I’m building an LLM-powered application that processes product description files and uses a prompt to summarize the task. I have an OpenAI account with one API key, and I’m running the same application on different machines using this shared API key. When I run the application on a single machine, the responses are accurate and as expected. However, when multiple machines use the same API key in parallel, the results become inconsistent and erratic.
Is there a known issue with the OpenAI API when it’s accessed in parallel by different servers using the same API key?
Open AI LLMs are not deterministic even with Temperature zero. So if you run with the same prompts on multiple machines it is expected you will get slightly different results.
If you want to always have “best” results of an input - responses that start similarly (but may diverge) - you would set top_p: 0.00001.

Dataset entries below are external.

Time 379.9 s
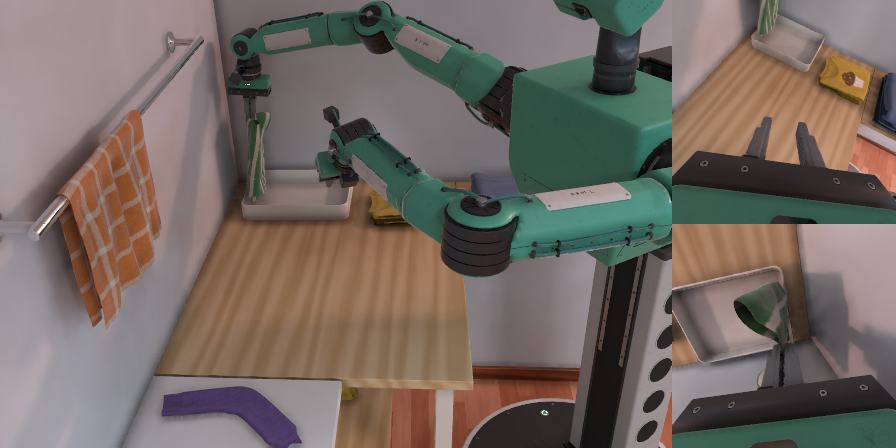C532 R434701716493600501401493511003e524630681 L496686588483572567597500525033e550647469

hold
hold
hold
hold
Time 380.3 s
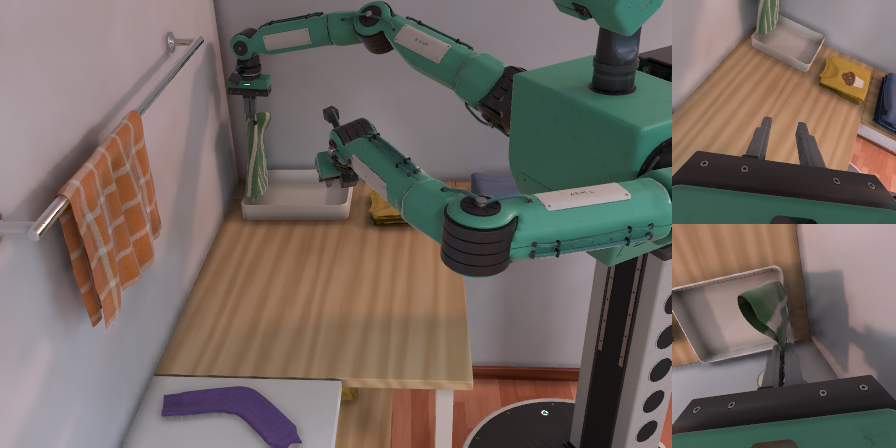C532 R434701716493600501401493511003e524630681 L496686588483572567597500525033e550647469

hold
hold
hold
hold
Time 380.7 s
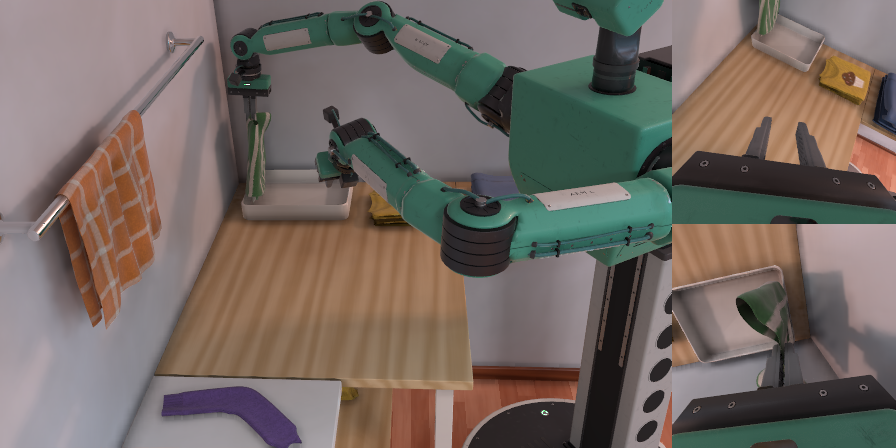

A seed parameter of fixed value, if used and re-supplied to the API model, will re-run with the same component of randomness in the sampler (randomness essentially turned off by the top_p above), but if the underlying computations are not identical (which they aren’t), then this doesn’t have as much meaning.
Thus, inconsistent responses are expected responses. You can resend and possibly get a better answer, or different brainstorming ideas.
You can read a bit more. OpenAI hasn’t come out directly and explained the technical reason for varying logits and dimensions on language models and embeddings since gpt-3.5+.
You can look at the ‘fingerprint’ returned in an API call to see if repeatability is furthermore not expected, perhaps due to the model running on a different server architecture (some models varying by up to five fingerprints in large trials).